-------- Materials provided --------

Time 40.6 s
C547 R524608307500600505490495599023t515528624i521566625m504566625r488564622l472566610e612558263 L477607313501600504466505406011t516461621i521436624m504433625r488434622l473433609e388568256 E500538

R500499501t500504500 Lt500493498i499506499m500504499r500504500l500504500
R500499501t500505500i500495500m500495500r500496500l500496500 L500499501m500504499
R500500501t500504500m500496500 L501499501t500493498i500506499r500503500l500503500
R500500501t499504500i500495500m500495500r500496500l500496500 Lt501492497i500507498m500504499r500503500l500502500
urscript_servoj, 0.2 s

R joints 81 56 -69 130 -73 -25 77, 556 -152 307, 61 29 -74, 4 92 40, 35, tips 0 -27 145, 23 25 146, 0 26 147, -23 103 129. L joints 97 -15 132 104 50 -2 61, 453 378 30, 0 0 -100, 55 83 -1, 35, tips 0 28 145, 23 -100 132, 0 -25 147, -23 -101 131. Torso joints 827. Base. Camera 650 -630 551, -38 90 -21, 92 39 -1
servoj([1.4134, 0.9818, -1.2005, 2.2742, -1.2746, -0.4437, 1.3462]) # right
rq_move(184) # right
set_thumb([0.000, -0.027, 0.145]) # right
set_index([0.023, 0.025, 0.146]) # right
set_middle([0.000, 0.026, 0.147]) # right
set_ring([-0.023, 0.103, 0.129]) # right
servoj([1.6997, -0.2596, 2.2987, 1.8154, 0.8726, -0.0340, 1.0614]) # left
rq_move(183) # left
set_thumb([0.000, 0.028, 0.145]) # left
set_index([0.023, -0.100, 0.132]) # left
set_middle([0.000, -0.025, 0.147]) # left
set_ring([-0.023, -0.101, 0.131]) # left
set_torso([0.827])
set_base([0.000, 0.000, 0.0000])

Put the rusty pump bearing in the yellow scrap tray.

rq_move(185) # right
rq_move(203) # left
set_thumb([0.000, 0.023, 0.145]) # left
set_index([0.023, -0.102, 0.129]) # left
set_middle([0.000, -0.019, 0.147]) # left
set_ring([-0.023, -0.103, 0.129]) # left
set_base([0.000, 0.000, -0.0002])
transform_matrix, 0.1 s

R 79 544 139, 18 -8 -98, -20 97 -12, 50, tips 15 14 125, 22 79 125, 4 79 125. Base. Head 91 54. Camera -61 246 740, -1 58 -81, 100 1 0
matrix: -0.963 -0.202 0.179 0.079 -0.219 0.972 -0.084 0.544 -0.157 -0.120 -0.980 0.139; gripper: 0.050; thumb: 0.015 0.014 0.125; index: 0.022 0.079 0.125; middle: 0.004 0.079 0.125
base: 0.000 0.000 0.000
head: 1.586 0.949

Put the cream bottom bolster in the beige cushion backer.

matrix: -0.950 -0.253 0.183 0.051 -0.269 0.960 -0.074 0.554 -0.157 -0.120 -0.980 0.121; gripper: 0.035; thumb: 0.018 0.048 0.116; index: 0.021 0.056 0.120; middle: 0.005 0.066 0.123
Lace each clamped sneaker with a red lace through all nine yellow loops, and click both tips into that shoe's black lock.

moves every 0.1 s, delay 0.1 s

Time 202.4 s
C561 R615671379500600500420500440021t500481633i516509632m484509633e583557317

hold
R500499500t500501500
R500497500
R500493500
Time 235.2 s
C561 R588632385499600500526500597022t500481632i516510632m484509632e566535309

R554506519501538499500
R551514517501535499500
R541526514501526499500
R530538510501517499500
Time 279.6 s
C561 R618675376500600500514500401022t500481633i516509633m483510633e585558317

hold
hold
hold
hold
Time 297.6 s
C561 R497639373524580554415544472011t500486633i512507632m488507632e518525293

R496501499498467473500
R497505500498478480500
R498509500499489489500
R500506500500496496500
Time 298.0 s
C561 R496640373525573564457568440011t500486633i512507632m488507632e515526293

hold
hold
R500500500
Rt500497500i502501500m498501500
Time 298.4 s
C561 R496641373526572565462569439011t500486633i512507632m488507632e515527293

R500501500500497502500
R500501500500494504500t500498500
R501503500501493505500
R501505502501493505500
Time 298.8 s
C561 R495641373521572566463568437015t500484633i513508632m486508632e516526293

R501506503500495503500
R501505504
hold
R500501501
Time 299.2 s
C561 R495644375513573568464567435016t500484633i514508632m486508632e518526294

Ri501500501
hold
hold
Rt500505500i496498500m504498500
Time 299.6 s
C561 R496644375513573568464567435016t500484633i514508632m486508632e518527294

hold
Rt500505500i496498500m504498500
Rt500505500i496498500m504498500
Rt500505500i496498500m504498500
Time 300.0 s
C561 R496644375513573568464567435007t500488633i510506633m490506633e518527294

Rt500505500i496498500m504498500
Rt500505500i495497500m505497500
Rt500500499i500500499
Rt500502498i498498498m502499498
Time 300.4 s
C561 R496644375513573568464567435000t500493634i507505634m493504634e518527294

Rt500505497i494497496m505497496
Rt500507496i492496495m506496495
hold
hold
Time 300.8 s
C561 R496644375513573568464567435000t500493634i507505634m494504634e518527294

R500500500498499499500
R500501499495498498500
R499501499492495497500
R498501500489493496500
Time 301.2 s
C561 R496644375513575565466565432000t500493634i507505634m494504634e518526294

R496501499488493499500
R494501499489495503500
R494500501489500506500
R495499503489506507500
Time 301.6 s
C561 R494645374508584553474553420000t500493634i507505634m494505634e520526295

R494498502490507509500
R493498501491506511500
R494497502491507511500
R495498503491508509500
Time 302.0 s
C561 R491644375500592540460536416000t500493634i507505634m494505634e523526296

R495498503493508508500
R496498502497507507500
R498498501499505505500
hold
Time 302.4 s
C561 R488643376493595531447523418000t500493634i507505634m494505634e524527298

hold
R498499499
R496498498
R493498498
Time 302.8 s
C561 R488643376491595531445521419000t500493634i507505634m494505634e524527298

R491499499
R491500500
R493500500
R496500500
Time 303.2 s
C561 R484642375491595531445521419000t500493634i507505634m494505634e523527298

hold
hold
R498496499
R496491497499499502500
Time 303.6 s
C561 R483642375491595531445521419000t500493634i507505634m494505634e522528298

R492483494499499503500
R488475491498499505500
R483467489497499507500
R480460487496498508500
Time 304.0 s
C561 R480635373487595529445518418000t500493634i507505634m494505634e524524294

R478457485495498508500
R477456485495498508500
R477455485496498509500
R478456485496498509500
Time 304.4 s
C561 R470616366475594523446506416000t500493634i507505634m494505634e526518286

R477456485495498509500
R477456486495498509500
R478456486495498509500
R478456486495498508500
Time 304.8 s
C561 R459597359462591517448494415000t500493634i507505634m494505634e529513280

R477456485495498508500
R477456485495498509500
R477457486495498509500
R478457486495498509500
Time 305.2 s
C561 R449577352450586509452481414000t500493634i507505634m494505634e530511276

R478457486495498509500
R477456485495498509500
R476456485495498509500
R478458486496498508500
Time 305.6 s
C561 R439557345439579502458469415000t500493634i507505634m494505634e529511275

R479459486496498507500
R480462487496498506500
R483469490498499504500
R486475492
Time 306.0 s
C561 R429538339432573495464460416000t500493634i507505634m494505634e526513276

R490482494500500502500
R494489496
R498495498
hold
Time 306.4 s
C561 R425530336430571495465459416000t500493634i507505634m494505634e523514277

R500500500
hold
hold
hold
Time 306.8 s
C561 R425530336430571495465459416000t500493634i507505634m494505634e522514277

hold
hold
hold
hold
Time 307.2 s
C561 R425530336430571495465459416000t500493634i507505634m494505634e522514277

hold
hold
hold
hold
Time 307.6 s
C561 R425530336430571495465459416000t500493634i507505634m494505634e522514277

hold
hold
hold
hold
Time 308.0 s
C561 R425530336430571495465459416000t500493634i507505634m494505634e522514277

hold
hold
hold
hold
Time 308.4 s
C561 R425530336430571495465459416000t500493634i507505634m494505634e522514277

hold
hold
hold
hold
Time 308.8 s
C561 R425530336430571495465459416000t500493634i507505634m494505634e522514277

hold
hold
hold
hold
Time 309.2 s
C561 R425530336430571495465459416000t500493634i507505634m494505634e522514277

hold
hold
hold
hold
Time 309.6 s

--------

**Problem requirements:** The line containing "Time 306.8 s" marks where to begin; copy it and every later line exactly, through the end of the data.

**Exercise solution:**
Time 306.8 s
C561 R425530336430571495465459416000t500493634i507505634m494505634e522514277

hold
hold
hold
hold
Time 307.2 s
C561 R425530336430571495465459416000t500493634i507505634m494505634e522514277

hold
hold
hold
hold
Time 307.6 s
C561 R425530336430571495465459416000t500493634i507505634m494505634e522514277

hold
hold
hold
hold
Time 308.0 s
C561 R425530336430571495465459416000t500493634i507505634m494505634e522514277

hold
hold
hold
hold
Time 308.4 s
C561 R425530336430571495465459416000t500493634i507505634m494505634e522514277

hold
hold
hold
hold
Time 308.8 s
C561 R425530336430571495465459416000t500493634i507505634m494505634e522514277

hold
hold
hold
hold
Time 309.2 s
C561 R425530336430571495465459416000t500493634i507505634m494505634e522514277

hold
hold
hold
hold
Time 309.6 s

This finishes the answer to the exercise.